The most common approach to searching for biomarkers is to identify individual genes showing statistically significant differences between responders and non-responders. After systematic analyses, we found that differential genes identified in these studies were not consistent with each other, and different gene sets were reported to distinguish between responders and non-responders. Variability in microarray data arose from many sources. First, most studies were limited in sample size, and the response criteria varied from studies (ACR, EULAR, serum CRP, or DAI). The discrepancies between regions and ethnicities were also inevitable. In the experimental aspects, 8 studies used 8 different kinds of microarray platforms.
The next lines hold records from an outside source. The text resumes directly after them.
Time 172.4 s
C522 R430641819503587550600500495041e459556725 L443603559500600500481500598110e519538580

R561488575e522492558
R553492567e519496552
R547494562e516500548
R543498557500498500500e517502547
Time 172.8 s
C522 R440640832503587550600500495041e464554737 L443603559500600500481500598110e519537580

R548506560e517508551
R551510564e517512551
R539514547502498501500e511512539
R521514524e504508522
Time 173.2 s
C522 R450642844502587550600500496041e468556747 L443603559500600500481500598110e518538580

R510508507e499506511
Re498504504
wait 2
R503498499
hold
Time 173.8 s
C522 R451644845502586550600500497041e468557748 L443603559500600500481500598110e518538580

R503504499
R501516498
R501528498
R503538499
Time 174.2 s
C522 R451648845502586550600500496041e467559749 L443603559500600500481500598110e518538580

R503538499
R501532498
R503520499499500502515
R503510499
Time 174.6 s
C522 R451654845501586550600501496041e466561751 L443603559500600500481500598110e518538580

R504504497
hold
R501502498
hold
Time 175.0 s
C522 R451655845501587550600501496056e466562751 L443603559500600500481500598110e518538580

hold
Different platforms contained different gene-oriented probes, and not all platforms were well-annotated. Sampling, RNA amplification and labeling, and the hybridization conditions might also affect the results.
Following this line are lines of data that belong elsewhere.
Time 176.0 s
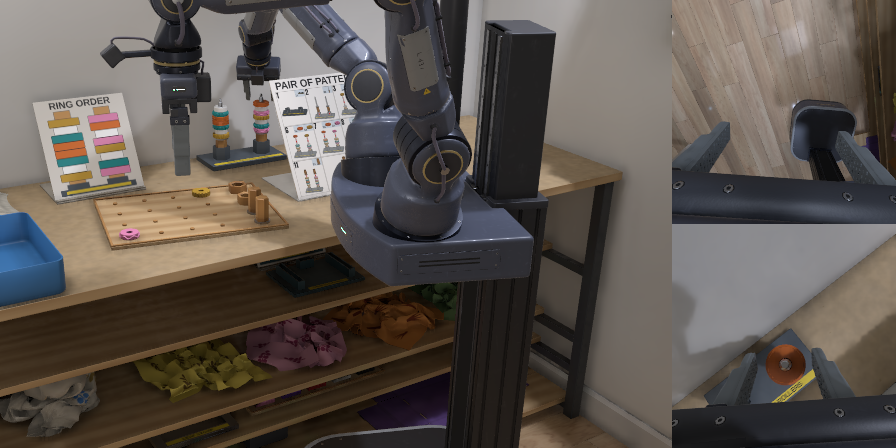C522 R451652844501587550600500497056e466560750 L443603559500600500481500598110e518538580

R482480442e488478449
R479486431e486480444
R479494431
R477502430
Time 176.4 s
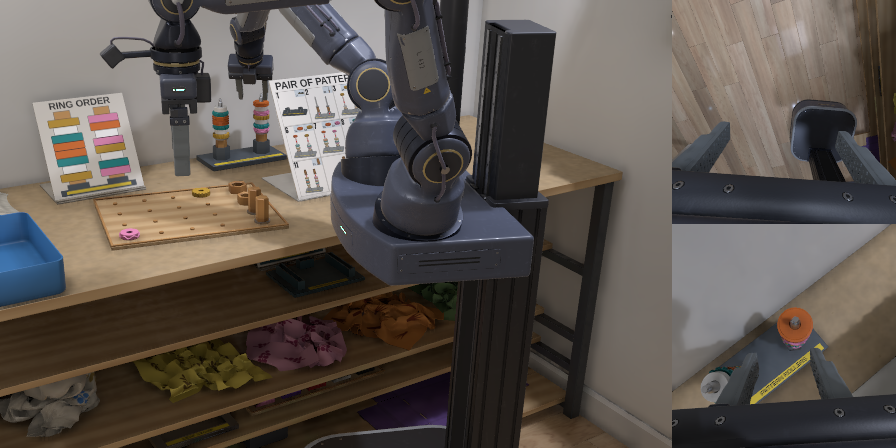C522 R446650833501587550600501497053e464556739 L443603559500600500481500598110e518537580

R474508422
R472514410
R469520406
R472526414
Variation between these studies made it a huge challenge to integrate the findings directly. Thus, we analyzed the differential genes associated with the subsequent infliximab efficacy according to the criteria of each study. Considering that there was no overlap of differential genes across all 8 studies, the genes recognized by at least half of the studies were chosen as candidate biomarkers. Then, 2 random-prospective-designed datasets were used to test the predictive power of candidate biomarkers. These 2 datasets also used the widely recognized response criteria of ACR and EULAR. Five genes were identified for the validation (FKBP1A, FGF12, ANO1, LRRC31, and AKR1D1). Gene ontology analysis indicated that the 5 genes were significantly associated with the regulation of transmembrane transport. However, no single gene showed good predictive power, but the 5-gene model of logistics regression had an accurate prediction at baseline, as well as at the early phrase of treatment. Currently, most, if not all, therapeutic effect prediction studies focused on the predictive values of single genes rather than multiple genes. Our study indicated an excellent performance of joint prediction by multiple genes, which could also illuminate the low predictive values of differential genes in eligible studies.
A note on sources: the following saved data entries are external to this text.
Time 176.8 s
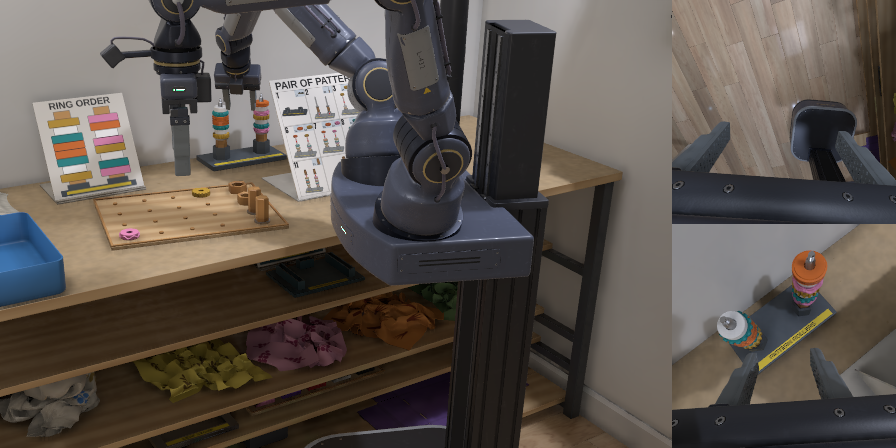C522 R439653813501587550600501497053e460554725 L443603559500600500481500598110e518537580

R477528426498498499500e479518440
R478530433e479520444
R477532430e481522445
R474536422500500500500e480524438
This study had some strengths and limitations. First, we believe this is the first systematic study to identify the circulating biomarkers for predicting RA infliximab response through bioinformatics analysis of the microarray data from public databases. Second, a 5-gene model was established and showed good predictive power, and it was also applicable at the early phrase of treatment. A limitation of the study is that the included datasets were heterogeneous. Large-scale prospective studies are needed to corroborate our results.

Conclusions

The models of FKBP1A, FGF12, ANO1, LRRC31, and AKR1D1 in peripheral blood is useful for efficiently predicting the response to infliximab treatment in rheumatoid arthritis patients.